We spend quite a bit of time apart because we are musicians. If
she lived in Toronto, we would be together more, but not a lot more
because we are on the road so often. We have no children, just two
cats."
The call from The Canadian Brass must have been irresistible. What
did Chris know about the group?
"Everybody in the brass world knows The Canadian
Brass! They have pushed the envelope in brass performance. They
have created their own audiences. I got lucky because I didn't even
know there was an opening. My name had been mentioned to them, and
when we finally met and played together we fit quite comfortably.
In the beginning, I was rather quiet until I understood the dynamics
of the group. Now I look at them as colleagues and friends."
Chris has a special bond with Jens. After playing a show, the two
sometimes sneak out to a video arcade and play head-to-head racing
games. That is the only manifestation of the age difference between
them and the other three Brass members Chris can think of.
Chris has been known to run off the edge of a mountain and paraglide
from 9,000 feet. His leap into The Canadian Brass must have given
him some of the same thrills and anxieties, having to learn a huge
new repertoire, new musical styles, and even acting in the group's
well-loved musical "playlets". He had a good resource
in the hundreds of works that The Canadian Brass has published by
Hal Leonard.
"It was a lot of work, but I like being on stage
and being that much more responsible for a performance. I enjoy
doing Carmen, for instance, but luckily I don't say a word. To speak
into the mike and then turn around and play is difficult. Only Gene
and Chuck do that. My playing has expanded with all this new repertoire.

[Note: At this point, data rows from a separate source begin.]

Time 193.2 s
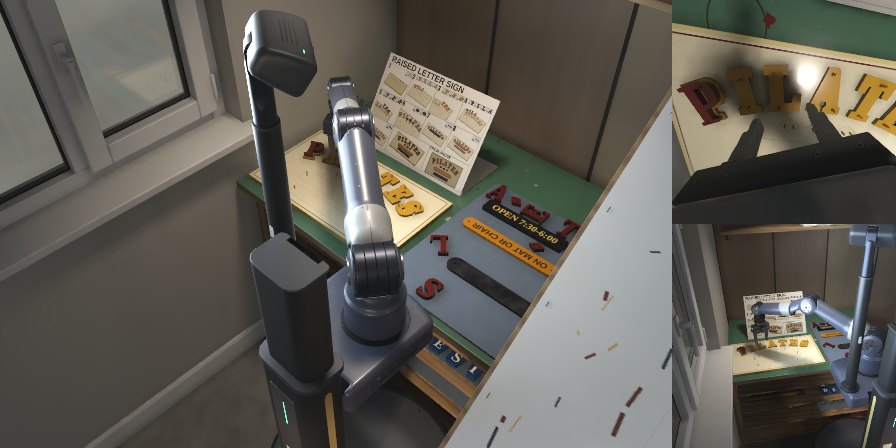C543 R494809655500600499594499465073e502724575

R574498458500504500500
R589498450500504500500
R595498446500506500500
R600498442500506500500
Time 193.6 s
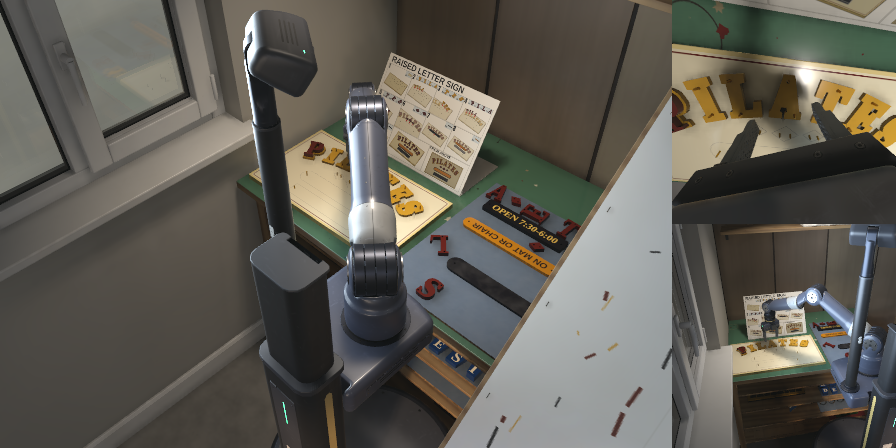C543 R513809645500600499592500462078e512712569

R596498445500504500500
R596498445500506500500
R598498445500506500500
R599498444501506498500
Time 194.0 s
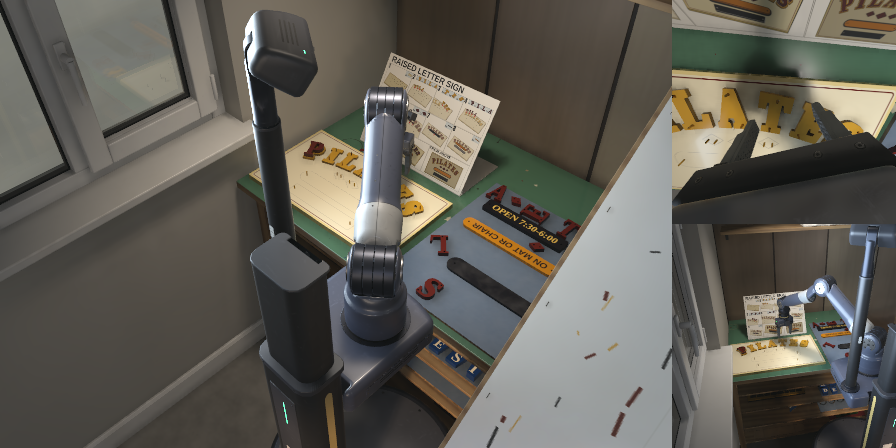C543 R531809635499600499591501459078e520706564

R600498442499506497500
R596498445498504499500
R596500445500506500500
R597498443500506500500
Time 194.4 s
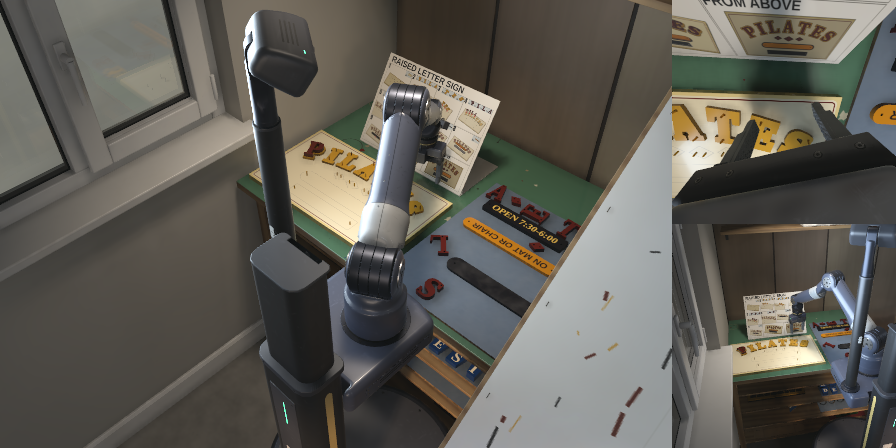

I have to dig deeper into my musical self to make Ellington sound
good."
The Canadian Brass are on the road about 200 days of the year. They
see each other more than they see their families. They all work on
keeping their equilibrium to continue the ongoing creative process,
and they need to stay healthy and fit to stand up to this strenuous
life style.
"At first I just lived it up. I just loved touring
and would eat big meals after performances, but that stopped when
I gained too much weight. So now I'm going to a gym, and there is
no more eating late at night. I even cut out my quadruple cappuccinos
for breakfast."
Chris claims that he is not one to play it particularly safe, though
that may apply only to his motorcycle riding, skiing and paragliding.

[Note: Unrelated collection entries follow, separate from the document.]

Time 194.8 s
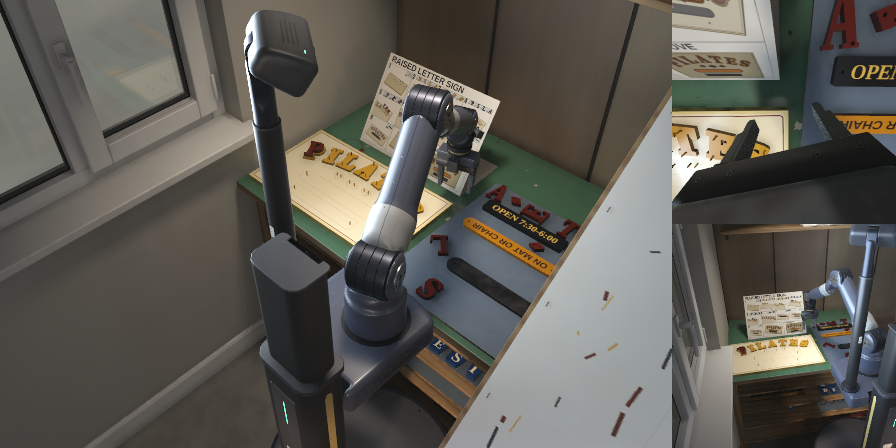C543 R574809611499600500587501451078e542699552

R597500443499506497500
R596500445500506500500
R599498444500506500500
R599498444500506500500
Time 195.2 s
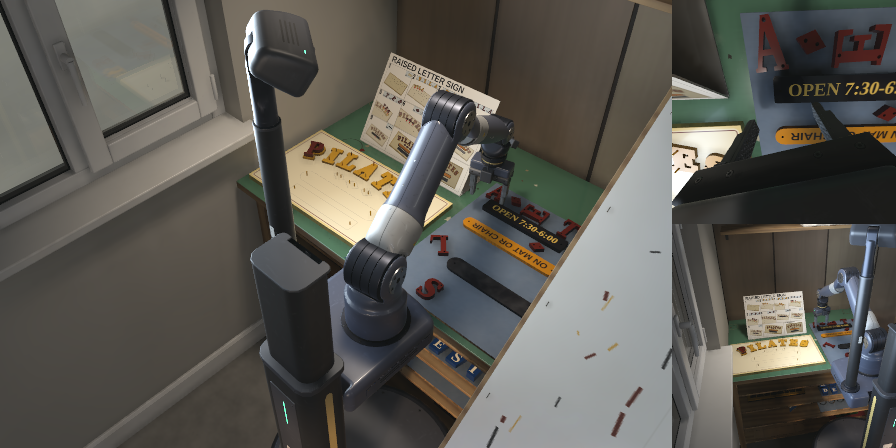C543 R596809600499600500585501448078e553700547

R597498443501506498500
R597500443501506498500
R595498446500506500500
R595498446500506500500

(He'd love to parachute, but his wife won't let him.) How about breaking
a limb or worse as he braves the elements?
"I don't think I could give an honest performance
if I lived life that way. You have to be yourself. If you start
changing your basic stuff you lose it."
In conversation Chris is very grounded and easy going, qualities that
he takes with him on stage. This is no adrenaline-crazed adventurer.
He has an effortless playing style on the horn, the gold-plated Yamaha
that matches the other Canadian Brass instruments.
"I don't use a lot of pressure when I play and I
stay very relaxed. As a result I get through a show without getting
particularly tired it's more energizing for me. That may be because
of my training or my nature or because I meditate every day (as
do all members of The Canadian Brass).
New CDs are being added to over 50 already in circulation by The Canadian
Brass. Chris appears on the latest two and he is on the group's much
anticipated "Goldberg Variations" on the RCA Victor label.
" I have no idea where The Canadian Brass may be
going. All I know is that we are always doing something new. I have
seen how Chuck and Gene keep talking and talking and all of a sudden
after many hours an idea pops up. I'm trying to open up my imagination
so I can start contributing ideas for us. Right now I look forward
to our 30th anniversary tour this coming season."